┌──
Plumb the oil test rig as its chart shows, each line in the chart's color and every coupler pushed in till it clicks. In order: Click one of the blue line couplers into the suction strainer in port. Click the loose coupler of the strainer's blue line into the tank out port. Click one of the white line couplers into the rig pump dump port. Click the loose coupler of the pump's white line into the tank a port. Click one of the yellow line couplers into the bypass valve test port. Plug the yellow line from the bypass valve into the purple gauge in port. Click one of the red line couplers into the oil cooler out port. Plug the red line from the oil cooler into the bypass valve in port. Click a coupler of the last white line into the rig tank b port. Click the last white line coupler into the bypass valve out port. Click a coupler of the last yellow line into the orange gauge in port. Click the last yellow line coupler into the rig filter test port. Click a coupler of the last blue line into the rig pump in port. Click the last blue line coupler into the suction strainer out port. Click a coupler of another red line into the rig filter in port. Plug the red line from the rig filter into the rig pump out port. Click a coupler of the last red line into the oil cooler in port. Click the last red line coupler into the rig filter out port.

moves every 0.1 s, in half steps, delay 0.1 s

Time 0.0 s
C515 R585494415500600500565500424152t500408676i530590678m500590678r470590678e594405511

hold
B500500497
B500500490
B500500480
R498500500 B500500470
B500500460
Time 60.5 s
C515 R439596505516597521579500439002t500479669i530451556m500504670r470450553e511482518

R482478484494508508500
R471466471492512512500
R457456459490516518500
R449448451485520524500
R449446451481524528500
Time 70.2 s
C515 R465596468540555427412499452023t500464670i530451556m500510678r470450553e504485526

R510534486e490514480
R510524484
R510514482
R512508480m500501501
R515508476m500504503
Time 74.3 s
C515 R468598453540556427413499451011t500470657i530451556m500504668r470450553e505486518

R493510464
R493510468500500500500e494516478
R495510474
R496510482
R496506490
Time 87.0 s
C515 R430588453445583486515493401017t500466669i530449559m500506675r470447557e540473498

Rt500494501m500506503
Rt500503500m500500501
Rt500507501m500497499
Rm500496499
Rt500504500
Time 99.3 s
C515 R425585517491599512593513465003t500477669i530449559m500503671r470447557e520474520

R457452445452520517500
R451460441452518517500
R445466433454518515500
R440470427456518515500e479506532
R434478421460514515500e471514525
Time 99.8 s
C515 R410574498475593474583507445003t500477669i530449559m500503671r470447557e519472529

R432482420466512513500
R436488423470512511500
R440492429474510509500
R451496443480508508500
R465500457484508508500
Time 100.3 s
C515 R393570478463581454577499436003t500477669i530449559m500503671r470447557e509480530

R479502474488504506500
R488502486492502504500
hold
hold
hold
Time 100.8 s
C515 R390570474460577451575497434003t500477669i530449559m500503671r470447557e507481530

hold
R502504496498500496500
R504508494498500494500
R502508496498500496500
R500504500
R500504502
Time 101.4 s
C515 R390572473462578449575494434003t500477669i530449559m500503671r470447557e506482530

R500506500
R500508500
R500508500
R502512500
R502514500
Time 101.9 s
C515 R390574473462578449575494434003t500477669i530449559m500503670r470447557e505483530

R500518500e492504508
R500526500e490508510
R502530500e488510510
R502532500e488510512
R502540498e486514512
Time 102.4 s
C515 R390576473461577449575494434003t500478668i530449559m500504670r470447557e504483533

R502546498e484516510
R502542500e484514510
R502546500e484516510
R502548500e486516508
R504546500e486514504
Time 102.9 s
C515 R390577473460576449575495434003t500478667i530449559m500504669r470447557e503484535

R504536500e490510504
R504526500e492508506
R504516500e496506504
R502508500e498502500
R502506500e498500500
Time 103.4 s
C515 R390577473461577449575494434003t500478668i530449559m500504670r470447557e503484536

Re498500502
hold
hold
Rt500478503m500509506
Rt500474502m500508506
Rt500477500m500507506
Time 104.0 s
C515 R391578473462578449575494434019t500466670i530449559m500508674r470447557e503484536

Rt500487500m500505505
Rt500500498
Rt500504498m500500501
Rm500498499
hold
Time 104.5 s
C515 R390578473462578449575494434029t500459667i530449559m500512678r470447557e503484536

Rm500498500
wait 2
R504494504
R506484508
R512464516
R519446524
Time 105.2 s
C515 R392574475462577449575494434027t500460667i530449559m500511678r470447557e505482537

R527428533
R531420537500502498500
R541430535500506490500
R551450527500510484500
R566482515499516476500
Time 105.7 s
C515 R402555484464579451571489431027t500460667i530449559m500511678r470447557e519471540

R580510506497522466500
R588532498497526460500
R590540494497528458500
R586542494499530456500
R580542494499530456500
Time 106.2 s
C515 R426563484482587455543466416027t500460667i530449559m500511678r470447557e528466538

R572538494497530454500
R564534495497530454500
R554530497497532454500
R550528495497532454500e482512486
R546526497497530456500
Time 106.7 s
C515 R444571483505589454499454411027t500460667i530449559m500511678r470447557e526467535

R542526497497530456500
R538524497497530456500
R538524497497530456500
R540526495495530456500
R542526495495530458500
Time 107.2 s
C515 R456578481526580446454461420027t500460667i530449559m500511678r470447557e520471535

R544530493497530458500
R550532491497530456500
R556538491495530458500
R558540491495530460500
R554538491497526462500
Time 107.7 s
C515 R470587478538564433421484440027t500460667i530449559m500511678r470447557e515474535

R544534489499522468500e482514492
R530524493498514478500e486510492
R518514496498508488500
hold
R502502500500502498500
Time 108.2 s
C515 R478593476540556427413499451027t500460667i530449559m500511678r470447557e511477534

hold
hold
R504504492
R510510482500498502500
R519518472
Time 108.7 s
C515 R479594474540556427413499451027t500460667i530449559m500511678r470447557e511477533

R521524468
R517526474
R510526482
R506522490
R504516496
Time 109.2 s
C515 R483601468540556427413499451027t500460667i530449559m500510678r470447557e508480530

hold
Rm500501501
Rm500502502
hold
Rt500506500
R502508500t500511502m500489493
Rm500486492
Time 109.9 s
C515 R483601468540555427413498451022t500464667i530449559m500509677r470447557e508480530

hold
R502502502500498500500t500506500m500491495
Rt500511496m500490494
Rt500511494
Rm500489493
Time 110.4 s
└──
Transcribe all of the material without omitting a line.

Plumb the oil test rig as its chart shows, each line in the chart's color and every coupler pushed in till it clicks. In order: Click one of the blue line couplers into the suction strainer in port. Click the loose coupler of the strainer's blue line into the tank out port. Click one of the white line couplers into the rig pump dump port. Click the loose coupler of the pump's white line into the tank a port. Click one of the yellow line couplers into the bypass valve test port. Plug the yellow line from the bypass valve into the purple gauge in port. Click one of the red line couplers into the oil cooler out port. Plug the red line from the oil cooler into the bypass valve in port. Click a coupler of the last white line into the rig tank b port. Click the last white line coupler into the bypass valve out port. Click a coupler of the last yellow line into the orange gauge in port. Click the last yellow line coupler into the rig filter test port. Click a coupler of the last blue line into the rig pump in port. Click the last blue line coupler into the suction strainer out port. Click a coupler of another red line into the rig filter in port. Plug the red line from the rig filter into the rig pump out port. Click a coupler of the last red line into the oil cooler in port. Click the last red line coupler into the rig filter out port.

moves every 0.1 s, in half steps, delay 0.1 s

Time 0.0 s
C515 R585494415500600500565500424152t500408676i530590678m500590678r470590678e594405511

hold
B500500497
B500500490
B500500480
R498500500 B500500470
B500500460
Time 60.5 s
C515 R439596505516597521579500439002t500479669i530451556m500504670r470450553e511482518

R482478484494508508500
R471466471492512512500
R457456459490516518500
R449448451485520524500
R449446451481524528500
Time 70.2 s
C515 R465596468540555427412499452023t500464670i530451556m500510678r470450553e504485526

R510534486e490514480
R510524484
R510514482
R512508480m500501501
R515508476m500504503
Time 74.3 s
C515 R468598453540556427413499451011t500470657i530451556m500504668r470450553e505486518

R493510464
R493510468500500500500e494516478
R495510474
R496510482
R496506490
Time 87.0 s
C515 R430588453445583486515493401017t500466669i530449559m500506675r470447557e540473498

Rt500494501m500506503
Rt500503500m500500501
Rt500507501m500497499
Rm500496499
Rt500504500
Time 99.3 s
C515 R425585517491599512593513465003t500477669i530449559m500503671r470447557e520474520

R457452445452520517500
R451460441452518517500
R445466433454518515500
R440470427456518515500e479506532
R434478421460514515500e471514525
Time 99.8 s
C515 R410574498475593474583507445003t500477669i530449559m500503671r470447557e519472529

R432482420466512513500
R436488423470512511500
R440492429474510509500
R451496443480508508500
R465500457484508508500
Time 100.3 s
C515 R393570478463581454577499436003t500477669i530449559m500503671r470447557e509480530

R479502474488504506500
R488502486492502504500
hold
hold
hold
Time 100.8 s
C515 R390570474460577451575497434003t500477669i530449559m500503671r470447557e507481530

hold
R502504496498500496500
R504508494498500494500
R502508496498500496500
R500504500
R500504502
Time 101.4 s
C515 R390572473462578449575494434003t500477669i530449559m500503671r470447557e506482530

R500506500
R500508500
R500508500
R502512500
R502514500
Time 101.9 s
C515 R390574473462578449575494434003t500477669i530449559m500503670r470447557e505483530

R500518500e492504508
R500526500e490508510
R502530500e488510510
R502532500e488510512
R502540498e486514512
Time 102.4 s
C515 R390576473461577449575494434003t500478668i530449559m500504670r470447557e504483533

R502546498e484516510
R502542500e484514510
R502546500e484516510
R502548500e486516508
R504546500e486514504
Time 102.9 s
C515 R390577473460576449575495434003t500478667i530449559m500504669r470447557e503484535

R504536500e490510504
R504526500e492508506
R504516500e496506504
R502508500e498502500
R502506500e498500500
Time 103.4 s
C515 R390577473461577449575494434003t500478668i530449559m500504670r470447557e503484536

Re498500502
hold
hold
Rt500478503m500509506
Rt500474502m500508506
Rt500477500m500507506
Time 104.0 s
C515 R391578473462578449575494434019t500466670i530449559m500508674r470447557e503484536

Rt500487500m500505505
Rt500500498
Rt500504498m500500501
Rm500498499
hold
Time 104.5 s
C515 R390578473462578449575494434029t500459667i530449559m500512678r470447557e503484536

Rm500498500
wait 2
R504494504
R506484508
R512464516
R519446524
Time 105.2 s
C515 R392574475462577449575494434027t500460667i530449559m500511678r470447557e505482537

R527428533
R531420537500502498500
R541430535500506490500
R551450527500510484500
R566482515499516476500
Time 105.7 s
C515 R402555484464579451571489431027t500460667i530449559m500511678r470447557e519471540

R580510506497522466500
R588532498497526460500
R590540494497528458500
R586542494499530456500
R580542494499530456500
Time 106.2 s
C515 R426563484482587455543466416027t500460667i530449559m500511678r470447557e528466538

R572538494497530454500
R564534495497530454500
R554530497497532454500
R550528495497532454500e482512486
R546526497497530456500
Time 106.7 s
C515 R444571483505589454499454411027t500460667i530449559m500511678r470447557e526467535

R542526497497530456500
R538524497497530456500
R538524497497530456500
R540526495495530456500
R542526495495530458500
Time 107.2 s
C515 R456578481526580446454461420027t500460667i530449559m500511678r470447557e520471535

R544530493497530458500
R550532491497530456500
R556538491495530458500
R558540491495530460500
R554538491497526462500
Time 107.7 s
C515 R470587478538564433421484440027t500460667i530449559m500511678r470447557e515474535

R544534489499522468500e482514492
R530524493498514478500e486510492
R518514496498508488500
hold
R502502500500502498500
Time 108.2 s
C515 R478593476540556427413499451027t500460667i530449559m500511678r470447557e511477534

hold
hold
R504504492
R510510482500498502500
R519518472
Time 108.7 s
C515 R479594474540556427413499451027t500460667i530449559m500511678r470447557e511477533

R521524468
R517526474
R510526482
R506522490
R504516496
Time 109.2 s
C515 R483601468540556427413499451027t500460667i530449559m500510678r470447557e508480530

hold
Rm500501501
Rm500502502
hold
Rt500506500
R502508500t500511502m500489493
Rm500486492
Time 109.9 s
C515 R483601468540555427413498451022t500464667i530449559m500509677r470447557e508480530

hold
R502502502500498500500t500506500m500491495
Rt500511496m500490494
Rt500511494
Rm500489493
Time 110.4 s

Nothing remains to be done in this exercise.